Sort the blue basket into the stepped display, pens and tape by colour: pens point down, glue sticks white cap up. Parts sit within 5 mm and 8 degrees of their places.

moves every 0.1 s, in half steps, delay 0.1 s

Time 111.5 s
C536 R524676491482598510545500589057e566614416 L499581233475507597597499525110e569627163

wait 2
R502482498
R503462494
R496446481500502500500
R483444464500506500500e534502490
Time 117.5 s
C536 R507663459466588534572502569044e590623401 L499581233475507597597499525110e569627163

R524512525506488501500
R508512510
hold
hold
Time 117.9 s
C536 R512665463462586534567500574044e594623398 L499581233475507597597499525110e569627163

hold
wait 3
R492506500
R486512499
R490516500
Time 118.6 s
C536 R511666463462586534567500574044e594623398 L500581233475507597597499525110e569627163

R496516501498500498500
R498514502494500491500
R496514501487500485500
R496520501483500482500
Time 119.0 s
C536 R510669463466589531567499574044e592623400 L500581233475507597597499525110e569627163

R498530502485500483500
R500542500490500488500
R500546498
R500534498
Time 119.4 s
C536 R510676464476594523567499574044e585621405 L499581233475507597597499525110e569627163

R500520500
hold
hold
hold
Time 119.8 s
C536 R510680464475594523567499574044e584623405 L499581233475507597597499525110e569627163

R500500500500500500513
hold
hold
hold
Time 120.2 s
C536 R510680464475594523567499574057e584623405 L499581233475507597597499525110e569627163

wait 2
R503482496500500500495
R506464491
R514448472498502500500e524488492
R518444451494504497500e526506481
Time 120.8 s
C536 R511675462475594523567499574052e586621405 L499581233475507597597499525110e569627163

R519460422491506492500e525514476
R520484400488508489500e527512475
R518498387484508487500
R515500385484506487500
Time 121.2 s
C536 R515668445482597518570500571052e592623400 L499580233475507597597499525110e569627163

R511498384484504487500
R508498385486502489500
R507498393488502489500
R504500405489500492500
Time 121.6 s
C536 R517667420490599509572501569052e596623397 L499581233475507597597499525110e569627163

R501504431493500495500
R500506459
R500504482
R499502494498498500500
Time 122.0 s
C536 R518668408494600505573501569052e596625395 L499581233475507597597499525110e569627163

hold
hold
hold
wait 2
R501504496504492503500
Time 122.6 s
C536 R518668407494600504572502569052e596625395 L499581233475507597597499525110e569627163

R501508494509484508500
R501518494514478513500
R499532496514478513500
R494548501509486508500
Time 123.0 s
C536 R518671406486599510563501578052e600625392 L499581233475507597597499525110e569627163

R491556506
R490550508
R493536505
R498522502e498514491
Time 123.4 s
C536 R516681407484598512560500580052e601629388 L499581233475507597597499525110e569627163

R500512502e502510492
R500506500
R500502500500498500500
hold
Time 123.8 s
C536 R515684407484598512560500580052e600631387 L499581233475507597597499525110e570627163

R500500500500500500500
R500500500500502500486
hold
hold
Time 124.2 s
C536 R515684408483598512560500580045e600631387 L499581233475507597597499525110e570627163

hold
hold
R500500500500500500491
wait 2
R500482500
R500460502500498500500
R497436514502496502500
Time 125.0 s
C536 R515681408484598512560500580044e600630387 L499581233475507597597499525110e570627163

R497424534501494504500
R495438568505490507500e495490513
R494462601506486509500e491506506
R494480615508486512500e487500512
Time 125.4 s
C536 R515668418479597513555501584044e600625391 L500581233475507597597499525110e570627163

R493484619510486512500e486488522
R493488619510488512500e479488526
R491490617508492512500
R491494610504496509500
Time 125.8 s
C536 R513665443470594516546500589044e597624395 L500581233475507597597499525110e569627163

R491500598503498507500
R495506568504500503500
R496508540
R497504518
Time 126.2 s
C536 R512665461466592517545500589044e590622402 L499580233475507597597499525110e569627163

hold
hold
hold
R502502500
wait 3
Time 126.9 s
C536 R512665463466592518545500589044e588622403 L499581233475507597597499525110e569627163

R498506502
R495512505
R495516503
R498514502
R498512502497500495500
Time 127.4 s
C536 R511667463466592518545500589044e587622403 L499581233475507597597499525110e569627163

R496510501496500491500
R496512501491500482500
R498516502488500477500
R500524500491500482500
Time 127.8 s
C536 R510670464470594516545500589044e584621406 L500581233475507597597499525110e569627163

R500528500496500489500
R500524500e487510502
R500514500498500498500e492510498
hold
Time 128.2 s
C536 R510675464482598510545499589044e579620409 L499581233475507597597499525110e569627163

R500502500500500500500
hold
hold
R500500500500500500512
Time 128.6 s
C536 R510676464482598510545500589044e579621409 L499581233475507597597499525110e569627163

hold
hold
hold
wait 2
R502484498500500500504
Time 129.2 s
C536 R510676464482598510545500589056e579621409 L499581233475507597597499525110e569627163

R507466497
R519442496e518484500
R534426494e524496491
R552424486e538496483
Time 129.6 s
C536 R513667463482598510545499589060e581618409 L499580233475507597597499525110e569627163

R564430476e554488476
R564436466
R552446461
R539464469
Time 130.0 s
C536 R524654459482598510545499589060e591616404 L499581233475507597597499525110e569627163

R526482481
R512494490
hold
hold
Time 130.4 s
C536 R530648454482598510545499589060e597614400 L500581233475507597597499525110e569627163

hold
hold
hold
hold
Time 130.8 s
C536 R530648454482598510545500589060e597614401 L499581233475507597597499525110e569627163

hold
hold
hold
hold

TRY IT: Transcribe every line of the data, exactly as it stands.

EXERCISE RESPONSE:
Sort the blue basket into the stepped display, pens and tape by colour: pens point down, glue sticks white cap up. Parts sit within 5 mm and 8 degrees of their places.

moves every 0.1 s, in half steps, delay 0.1 s

Time 111.5 s
C536 R524676491482598510545500589057e566614416 L499581233475507597597499525110e569627163

wait 2
R502482498
R503462494
R496446481500502500500
R483444464500506500500e534502490
Time 117.5 s
C536 R507663459466588534572502569044e590623401 L499581233475507597597499525110e569627163

R524512525506488501500
R508512510
hold
hold
Time 117.9 s
C536 R512665463462586534567500574044e594623398 L499581233475507597597499525110e569627163

hold
wait 3
R492506500
R486512499
R490516500
Time 118.6 s
C536 R511666463462586534567500574044e594623398 L500581233475507597597499525110e569627163

R496516501498500498500
R498514502494500491500
R496514501487500485500
R496520501483500482500
Time 119.0 s
C536 R510669463466589531567499574044e592623400 L500581233475507597597499525110e569627163

R498530502485500483500
R500542500490500488500
R500546498
R500534498
Time 119.4 s
C536 R510676464476594523567499574044e585621405 L499581233475507597597499525110e569627163

R500520500
hold
hold
hold
Time 119.8 s
C536 R510680464475594523567499574044e584623405 L499581233475507597597499525110e569627163

R500500500500500500513
hold
hold
hold
Time 120.2 s
C536 R510680464475594523567499574057e584623405 L499581233475507597597499525110e569627163

wait 2
R503482496500500500495
R506464491
R514448472498502500500e524488492
R518444451494504497500e526506481
Time 120.8 s
C536 R511675462475594523567499574052e586621405 L499581233475507597597499525110e569627163

R519460422491506492500e525514476
R520484400488508489500e527512475
R518498387484508487500
R515500385484506487500
Time 121.2 s
C536 R515668445482597518570500571052e592623400 L499580233475507597597499525110e569627163

R511498384484504487500
R508498385486502489500
R507498393488502489500
R504500405489500492500
Time 121.6 s
C536 R517667420490599509572501569052e596623397 L499581233475507597597499525110e569627163

R501504431493500495500
R500506459
R500504482
R499502494498498500500
Time 122.0 s
C536 R518668408494600505573501569052e596625395 L499581233475507597597499525110e569627163

hold
hold
hold
wait 2
R501504496504492503500
Time 122.6 s
C536 R518668407494600504572502569052e596625395 L499581233475507597597499525110e569627163

R501508494509484508500
R501518494514478513500
R499532496514478513500
R494548501509486508500
Time 123.0 s
C536 R518671406486599510563501578052e600625392 L499581233475507597597499525110e569627163

R491556506
R490550508
R493536505
R498522502e498514491
Time 123.4 s
C536 R516681407484598512560500580052e601629388 L499581233475507597597499525110e569627163

R500512502e502510492
R500506500
R500502500500498500500
hold
Time 123.8 s
C536 R515684407484598512560500580052e600631387 L499581233475507597597499525110e570627163

R500500500500500500500
R500500500500502500486
hold
hold
Time 124.2 s
C536 R515684408483598512560500580045e600631387 L499581233475507597597499525110e570627163

hold
hold
R500500500500500500491
wait 2
R500482500
R500460502500498500500
R497436514502496502500
Time 125.0 s
C536 R515681408484598512560500580044e600630387 L499581233475507597597499525110e570627163

R497424534501494504500
R495438568505490507500e495490513
R494462601506486509500e491506506
R494480615508486512500e487500512
Time 125.4 s
C536 R515668418479597513555501584044e600625391 L500581233475507597597499525110e570627163

R493484619510486512500e486488522
R493488619510488512500e479488526
R491490617508492512500
R491494610504496509500
Time 125.8 s
C536 R513665443470594516546500589044e597624395 L500581233475507597597499525110e569627163

R491500598503498507500
R495506568504500503500
R496508540
R497504518
Time 126.2 s
C536 R512665461466592517545500589044e590622402 L499580233475507597597499525110e569627163

hold
hold
hold
R502502500
wait 3
Time 126.9 s
C536 R512665463466592518545500589044e588622403 L499581233475507597597499525110e569627163

R498506502
R495512505
R495516503
R498514502
R498512502497500495500
Time 127.4 s
C536 R511667463466592518545500589044e587622403 L499581233475507597597499525110e569627163

R496510501496500491500
R496512501491500482500
R498516502488500477500
R500524500491500482500
Time 127.8 s
C536 R510670464470594516545500589044e584621406 L500581233475507597597499525110e569627163

R500528500496500489500
R500524500e487510502
R500514500498500498500e492510498
hold
Time 128.2 s
C536 R510675464482598510545499589044e579620409 L499581233475507597597499525110e569627163

R500502500500500500500
hold
hold
R500500500500500500512
Time 128.6 s
C536 R510676464482598510545500589044e579621409 L499581233475507597597499525110e569627163

hold
hold
hold
wait 2
R502484498500500500504
Time 129.2 s
C536 R510676464482598510545500589056e579621409 L499581233475507597597499525110e569627163

R507466497
R519442496e518484500
R534426494e524496491
R552424486e538496483
Time 129.6 s
C536 R513667463482598510545499589060e581618409 L499580233475507597597499525110e569627163

R564430476e554488476
R564436466
R552446461
R539464469
Time 130.0 s
C536 R524654459482598510545499589060e591616404 L499581233475507597597499525110e569627163

R526482481
R512494490
hold
hold
Time 130.4 s
C536 R530648454482598510545499589060e597614400 L500581233475507597597499525110e569627163

hold
hold
hold
hold
Time 130.8 s
C536 R530648454482598510545500589060e597614401 L499581233475507597597499525110e569627163

hold
hold
hold
hold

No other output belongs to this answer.